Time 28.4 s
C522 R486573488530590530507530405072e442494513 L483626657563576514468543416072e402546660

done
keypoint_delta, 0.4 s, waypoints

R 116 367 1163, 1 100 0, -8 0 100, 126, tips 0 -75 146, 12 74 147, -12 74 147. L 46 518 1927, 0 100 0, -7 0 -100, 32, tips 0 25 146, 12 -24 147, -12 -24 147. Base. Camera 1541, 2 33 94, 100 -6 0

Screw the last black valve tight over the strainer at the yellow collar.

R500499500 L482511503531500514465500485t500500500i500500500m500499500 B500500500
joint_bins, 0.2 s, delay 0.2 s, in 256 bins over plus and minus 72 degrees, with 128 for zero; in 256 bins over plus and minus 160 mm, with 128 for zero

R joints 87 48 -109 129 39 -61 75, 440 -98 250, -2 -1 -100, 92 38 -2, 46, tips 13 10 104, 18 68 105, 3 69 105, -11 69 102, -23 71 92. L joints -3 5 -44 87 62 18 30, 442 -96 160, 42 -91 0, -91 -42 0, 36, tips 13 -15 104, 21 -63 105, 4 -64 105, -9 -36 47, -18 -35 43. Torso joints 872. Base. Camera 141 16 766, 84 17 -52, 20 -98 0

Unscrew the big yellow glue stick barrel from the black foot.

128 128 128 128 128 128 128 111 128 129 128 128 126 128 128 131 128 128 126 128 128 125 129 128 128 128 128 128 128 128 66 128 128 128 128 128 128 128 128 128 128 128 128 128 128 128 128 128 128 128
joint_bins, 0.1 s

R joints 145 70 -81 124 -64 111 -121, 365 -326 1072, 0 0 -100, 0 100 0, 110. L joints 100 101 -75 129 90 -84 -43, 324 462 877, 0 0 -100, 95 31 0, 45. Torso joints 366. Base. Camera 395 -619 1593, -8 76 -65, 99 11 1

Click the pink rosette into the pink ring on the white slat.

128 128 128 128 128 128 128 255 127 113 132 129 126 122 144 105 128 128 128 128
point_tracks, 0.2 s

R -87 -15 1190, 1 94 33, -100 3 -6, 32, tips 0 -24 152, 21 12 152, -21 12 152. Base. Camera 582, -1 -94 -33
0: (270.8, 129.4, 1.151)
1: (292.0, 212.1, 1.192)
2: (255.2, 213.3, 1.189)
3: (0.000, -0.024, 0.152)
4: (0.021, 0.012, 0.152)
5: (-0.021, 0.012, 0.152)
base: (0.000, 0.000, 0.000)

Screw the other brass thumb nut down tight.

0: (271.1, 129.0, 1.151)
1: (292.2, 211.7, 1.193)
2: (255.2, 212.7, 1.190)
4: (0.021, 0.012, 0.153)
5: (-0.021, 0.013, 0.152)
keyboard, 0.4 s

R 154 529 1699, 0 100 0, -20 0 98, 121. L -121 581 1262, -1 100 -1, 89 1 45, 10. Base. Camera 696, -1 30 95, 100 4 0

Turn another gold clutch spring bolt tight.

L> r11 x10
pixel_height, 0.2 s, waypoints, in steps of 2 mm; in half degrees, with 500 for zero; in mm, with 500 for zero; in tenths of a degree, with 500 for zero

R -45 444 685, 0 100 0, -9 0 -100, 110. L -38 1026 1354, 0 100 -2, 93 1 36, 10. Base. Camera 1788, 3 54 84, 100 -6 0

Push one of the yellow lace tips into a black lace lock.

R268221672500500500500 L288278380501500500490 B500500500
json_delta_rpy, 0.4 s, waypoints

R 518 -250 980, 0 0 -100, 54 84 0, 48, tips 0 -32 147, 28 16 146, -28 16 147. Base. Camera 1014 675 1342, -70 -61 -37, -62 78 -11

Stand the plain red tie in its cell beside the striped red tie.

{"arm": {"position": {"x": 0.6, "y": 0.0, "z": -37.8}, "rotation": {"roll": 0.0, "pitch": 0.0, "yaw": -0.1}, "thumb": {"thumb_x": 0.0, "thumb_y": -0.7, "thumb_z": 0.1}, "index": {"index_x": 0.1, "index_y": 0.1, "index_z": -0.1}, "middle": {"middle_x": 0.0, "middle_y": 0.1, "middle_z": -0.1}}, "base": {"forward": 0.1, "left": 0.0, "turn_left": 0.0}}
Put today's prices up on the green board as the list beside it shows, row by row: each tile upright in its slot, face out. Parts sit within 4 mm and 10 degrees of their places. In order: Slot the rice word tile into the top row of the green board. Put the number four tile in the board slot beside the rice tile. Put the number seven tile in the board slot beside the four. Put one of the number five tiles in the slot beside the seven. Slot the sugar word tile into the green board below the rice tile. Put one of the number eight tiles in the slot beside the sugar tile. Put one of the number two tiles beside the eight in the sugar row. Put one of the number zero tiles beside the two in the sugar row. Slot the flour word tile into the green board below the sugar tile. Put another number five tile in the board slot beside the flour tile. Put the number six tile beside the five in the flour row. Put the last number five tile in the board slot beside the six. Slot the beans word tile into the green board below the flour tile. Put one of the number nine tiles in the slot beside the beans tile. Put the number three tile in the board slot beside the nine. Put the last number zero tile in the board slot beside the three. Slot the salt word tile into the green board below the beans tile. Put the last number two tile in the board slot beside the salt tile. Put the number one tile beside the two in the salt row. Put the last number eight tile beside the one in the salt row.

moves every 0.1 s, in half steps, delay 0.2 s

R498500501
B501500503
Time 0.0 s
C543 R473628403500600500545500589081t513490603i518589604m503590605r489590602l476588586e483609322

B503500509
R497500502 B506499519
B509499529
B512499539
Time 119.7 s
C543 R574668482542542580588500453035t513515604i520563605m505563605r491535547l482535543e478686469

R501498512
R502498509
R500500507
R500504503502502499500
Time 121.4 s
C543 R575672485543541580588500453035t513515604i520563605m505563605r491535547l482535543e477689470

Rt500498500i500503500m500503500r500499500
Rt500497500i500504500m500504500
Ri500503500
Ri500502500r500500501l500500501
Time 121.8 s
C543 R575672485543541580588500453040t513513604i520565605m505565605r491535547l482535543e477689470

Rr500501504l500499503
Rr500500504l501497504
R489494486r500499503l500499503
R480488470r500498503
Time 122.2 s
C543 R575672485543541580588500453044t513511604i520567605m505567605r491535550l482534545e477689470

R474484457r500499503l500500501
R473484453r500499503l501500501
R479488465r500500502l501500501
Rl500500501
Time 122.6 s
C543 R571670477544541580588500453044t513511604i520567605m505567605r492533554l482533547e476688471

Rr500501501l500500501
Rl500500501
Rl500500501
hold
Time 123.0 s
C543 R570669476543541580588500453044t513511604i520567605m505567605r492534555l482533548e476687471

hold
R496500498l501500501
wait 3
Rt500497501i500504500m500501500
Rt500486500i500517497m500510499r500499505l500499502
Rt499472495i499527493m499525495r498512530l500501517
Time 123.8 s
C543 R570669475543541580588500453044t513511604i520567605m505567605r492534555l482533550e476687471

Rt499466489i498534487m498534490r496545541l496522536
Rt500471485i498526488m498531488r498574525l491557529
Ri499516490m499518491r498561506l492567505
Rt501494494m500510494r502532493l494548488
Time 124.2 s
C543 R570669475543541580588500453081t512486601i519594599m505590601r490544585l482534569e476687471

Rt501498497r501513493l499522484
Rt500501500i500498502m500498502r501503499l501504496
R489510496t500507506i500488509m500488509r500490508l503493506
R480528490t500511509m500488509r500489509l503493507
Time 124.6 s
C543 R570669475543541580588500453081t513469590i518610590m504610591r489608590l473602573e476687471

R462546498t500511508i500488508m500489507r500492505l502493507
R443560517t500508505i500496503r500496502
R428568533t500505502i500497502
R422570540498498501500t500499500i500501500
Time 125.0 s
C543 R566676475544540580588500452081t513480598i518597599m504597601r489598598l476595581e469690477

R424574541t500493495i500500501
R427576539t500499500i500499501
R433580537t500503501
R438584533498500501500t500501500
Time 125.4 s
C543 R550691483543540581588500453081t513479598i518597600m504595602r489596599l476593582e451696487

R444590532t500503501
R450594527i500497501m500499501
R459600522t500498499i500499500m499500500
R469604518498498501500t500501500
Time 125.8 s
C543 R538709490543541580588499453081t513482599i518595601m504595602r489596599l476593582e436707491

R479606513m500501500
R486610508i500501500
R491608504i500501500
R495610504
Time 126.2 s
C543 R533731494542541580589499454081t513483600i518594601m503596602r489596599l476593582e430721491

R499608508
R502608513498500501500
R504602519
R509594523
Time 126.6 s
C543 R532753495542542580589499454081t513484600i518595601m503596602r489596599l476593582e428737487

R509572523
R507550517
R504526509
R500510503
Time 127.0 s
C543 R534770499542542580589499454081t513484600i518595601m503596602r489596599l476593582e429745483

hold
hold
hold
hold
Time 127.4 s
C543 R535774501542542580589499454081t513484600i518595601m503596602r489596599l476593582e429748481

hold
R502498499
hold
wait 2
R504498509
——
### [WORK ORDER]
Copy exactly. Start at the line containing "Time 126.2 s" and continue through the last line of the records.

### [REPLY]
Time 126.2 s
C543 R533731494542541580589499454081t513483600i518594601m503596602r489596599l476593582e430721491

R499608508
R502608513498500501500
R504602519
R509594523
Time 126.6 s
C543 R532753495542542580589499454081t513484600i518595601m503596602r489596599l476593582e428737487

R509572523
R507550517
R504526509
R500510503
Time 127.0 s
C543 R534770499542542580589499454081t513484600i518595601m503596602r489596599l476593582e429745483

hold
hold
hold
hold
Time 127.4 s
C543 R535774501542542580589499454081t513484600i518595601m503596602r489596599l476593582e429748481

hold
R502498499
hold
wait 2
R504498509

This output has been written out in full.